My comment is mainly in reference to point #3: under what circumstances is ON UPDATE CASCADE applicable if we're assuming that the parent key is not updateable? Here is one case.
I am dealing with a replication scenario in which multiple satellite databases need to be merged with a master. Each satellite is generating data on the same tables, so merging of the tables to the master leads to violations of the uniqueness constraint. I'm trying to use ON UPDATE CASCADE as part of a solution in which I re-increment the keys during each merge. ON UPDATE CASCADE should simplify this process by automating part of the process.
To add to other great answers here it is important to use ON UPDATE CASCADE (or on DELETE CASCADE...) cautiously.
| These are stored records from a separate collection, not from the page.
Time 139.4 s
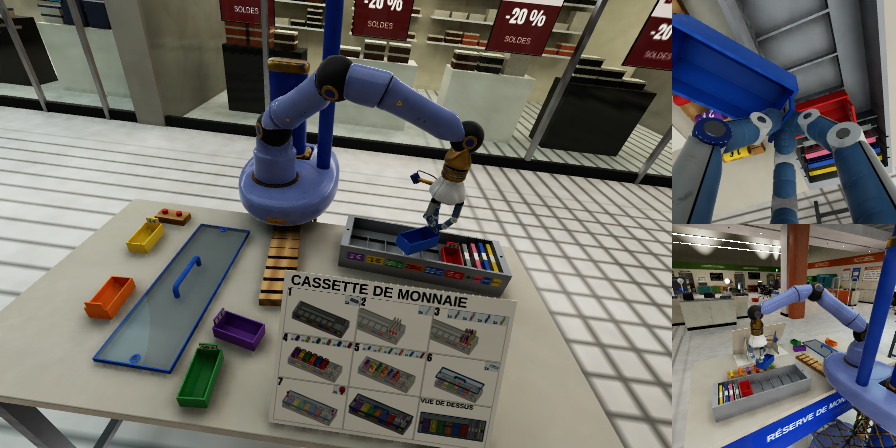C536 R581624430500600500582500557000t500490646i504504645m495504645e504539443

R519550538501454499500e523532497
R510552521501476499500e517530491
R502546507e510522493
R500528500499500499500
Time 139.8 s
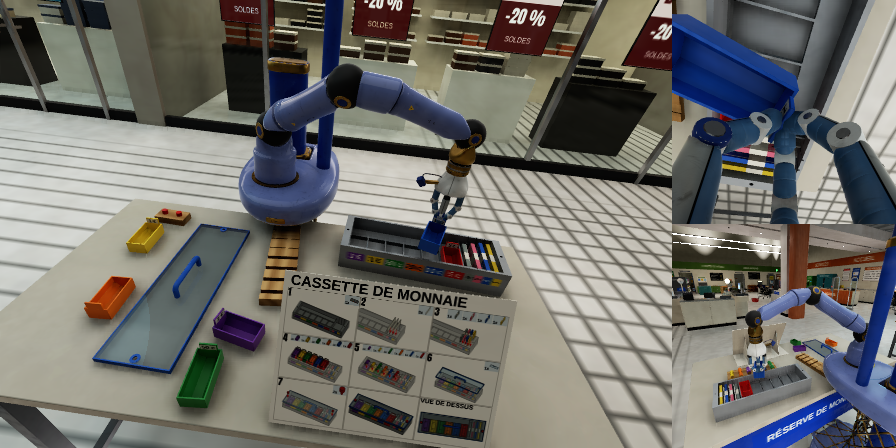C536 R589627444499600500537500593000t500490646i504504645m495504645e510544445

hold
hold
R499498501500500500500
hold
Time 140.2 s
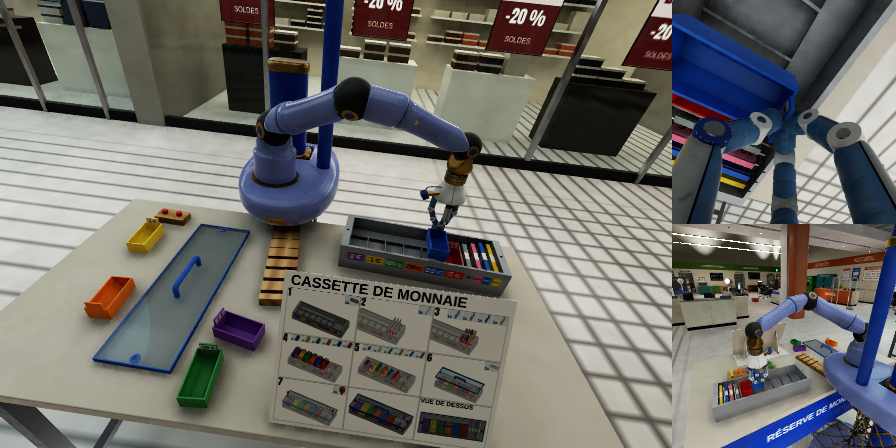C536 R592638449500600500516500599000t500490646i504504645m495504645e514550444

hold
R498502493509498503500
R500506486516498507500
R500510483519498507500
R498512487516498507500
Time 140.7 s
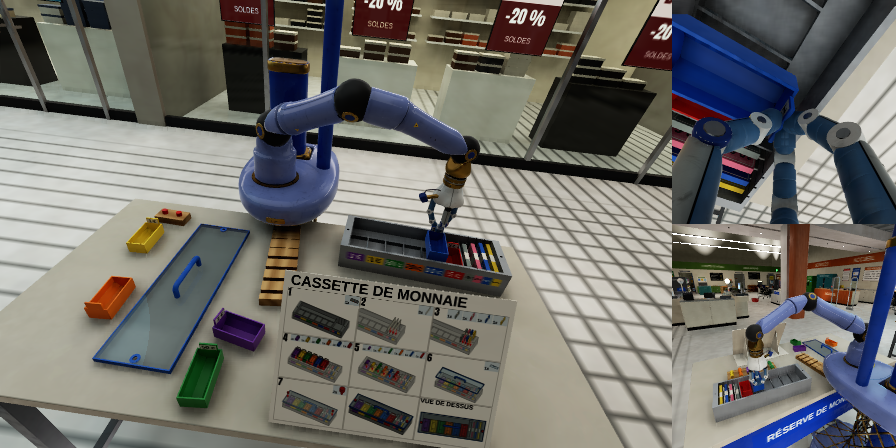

Operations on tables with this specification require exclusive lock on underlaying relations.
If you have multiple CASCADE definitions in one table (as in other answer), and especially multiple tables using same definitions, and multiple users updating, this can create a deadlock when one process acquires exclusive lock on first underlaying table, other exclusive lock on second, and they block out each other by none of them being able to get both (all) exclusive locks to perform operation.